After a long time in the development "oven", OpenLI 1.1.0 has now been released!
A brief summary of the changes in this release can be found in the OpenLI ChangeLog. More details on the bigger changes will be provided later in this post.
Packages are available for download from our Cloudsmith repository for the following Linux distributions:
Debian (buster, bullseye, and bookworm)
Ubuntu (18.04, 20.04, and 22.04)
RockyLinux 8 and 9
AlmaLinux 8 and 9
Fedora 37 and 38
Instructions for downloading and installing the OpenLI packages are available on the OpenLI wiki.
You can also, of course, install OpenLI from source by cloning the OpenLI git repository.
The most obvious addition in the 1.1.0 release is the support for email interception (i.e. the ETSI TS 102 232-2 standard).
OpenLI supports email interception for the SMTP, POP3 and IMAP protocols, using the email address as a target identifier. You may specify multiple email addresses for an intercept target to cover aliases or people with multiple mailboxes.
The provisioner REST API has been updated to support email intercepts and the web provisioner UI will also soon be upgraded accordingly.
In addition to being able to intercept email through packet capture, OpenLI collectors can also ingest email application layer messages that are sent to an HTTP(S) service running on the collector. This allows operators to use custom plugins on their mail services (such as dovecot or postfix plugins) to forward the email sessions to the collector directly from the mail servers, rather than having to mirror and intercept mail traffic at the network layer.

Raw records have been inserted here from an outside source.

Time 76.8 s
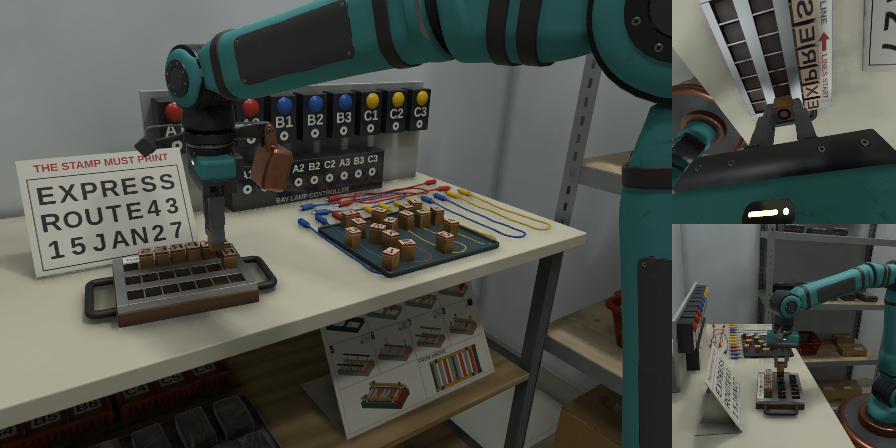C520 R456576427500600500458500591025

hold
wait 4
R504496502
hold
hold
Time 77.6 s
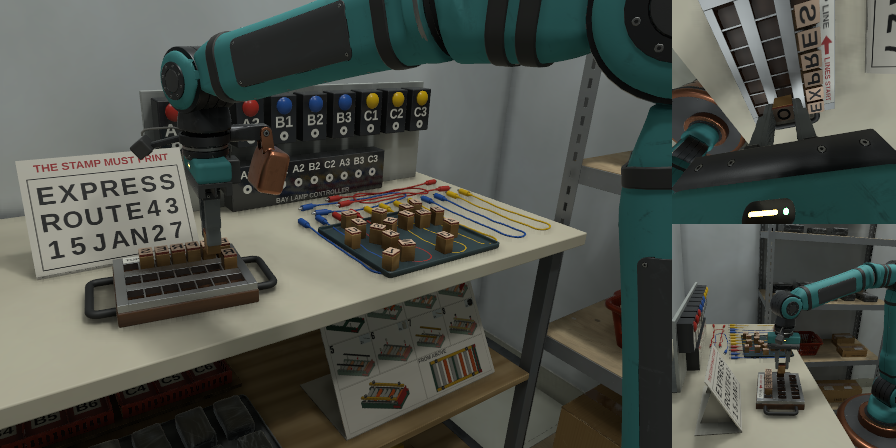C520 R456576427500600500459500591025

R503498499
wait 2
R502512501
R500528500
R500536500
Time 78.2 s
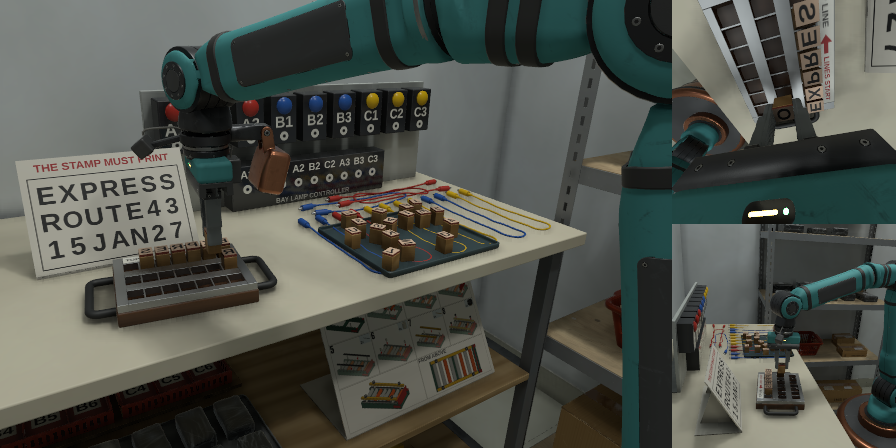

More details on the email ingestion feature, including the required format for messages sent to the ingestion service and how to configure a collector to support email ingestion can be found on the OpenLI wiki.

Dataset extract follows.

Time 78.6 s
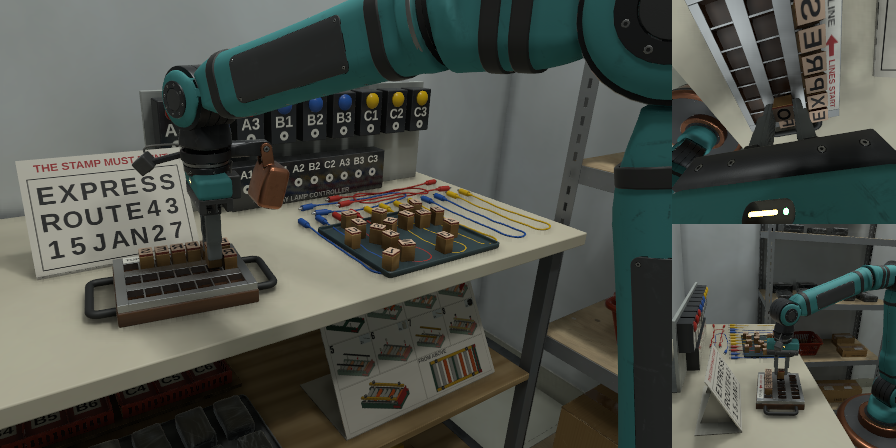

The previous design of the mediator code had some performance limitations and was not able to reliably retain intercept records if an agency handover was unavailable.
As a result, the internal structure of the mediator has undergone a major re-design that can be summarised in two changes.

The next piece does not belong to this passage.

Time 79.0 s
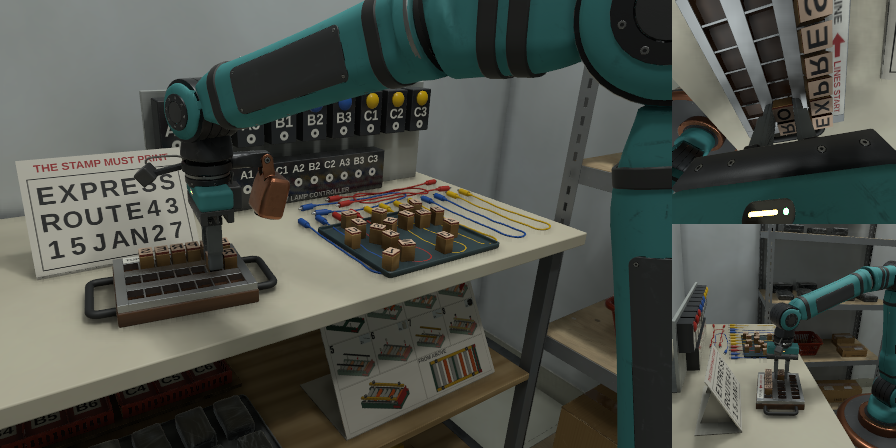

Firstly, each collector which connects to a mediator, and each law enforcement agency that the mediator is connected to, are handled by a separate dedicated thread. Previously, we used an event loop to "juggle" servicing each of these entities, which meant that a particularly busy collector or agency could potentially starve the others of processing time. This change allows a mediator to make better use of multiple cores on the host hardware and achieve better scalability as the number of collectors and agencies grows.
Second, each mediator now uses RabbitMQ internally as a message broker to transfer intercept records from the collector-handling thread that receives them to the agency handover thread that will be forwarding them. This is a separate use of RabbitMQ in addition to the existing optional capability to have RabbitMQ broker records between the collector and the mediator.
Intercept records that have been received by a mediator but not yet been passed on their respective agency will be buffered on disk by RabbitMQ during that intermediate period. This means that if the mediator is restarted, those records will not be lost as they would have been in previous OpenLI versions which only buffered those records in memory.
The internal use of RabbitMQ by the mediator is transparent and should require no additional configuration for OpenLI users who use a packaged install. Most users will not notice this change but if you do run into problems with your mediator after upgrading, please reach out to us through our support channels.
Bug and Compliance Fixes
As our user base grows, we learn more about specific requirements in countries that OpenLI does not quite meet for one reason or another and, of course, we also get more bug reports. This is great, because it allows us to keep improving the software and make it useful in a wider variety of situations.
Here are some of the compliance issues that we've fixed:
OpenLI now supports configuring intercepts to emit only IRIs, or only CCs.
HI1 Operation messages now include the target-Information field, which is required in some jurisdictions.
IP Multimedia (VoIP) IRIs now no longer use the IRI type IRI-Report instead of the IRI-Continue type. This was a bug, but was being highlighted by our users as an incompatibility when testing with their local authorities.
The major bugs that we've fixed were:
a REST API bug that prevented DELETE requests from working for the coreserver/ endpoint.
a REST API bug where the end time for a VoIP intercept could not be modified.
a VOIP intercept bug where SIP sessions that include a 183 message that did not contain any RTP or IP information were not producing CC records.
a formatting bug that caused GTP intercepts to not be accepted by the mediator.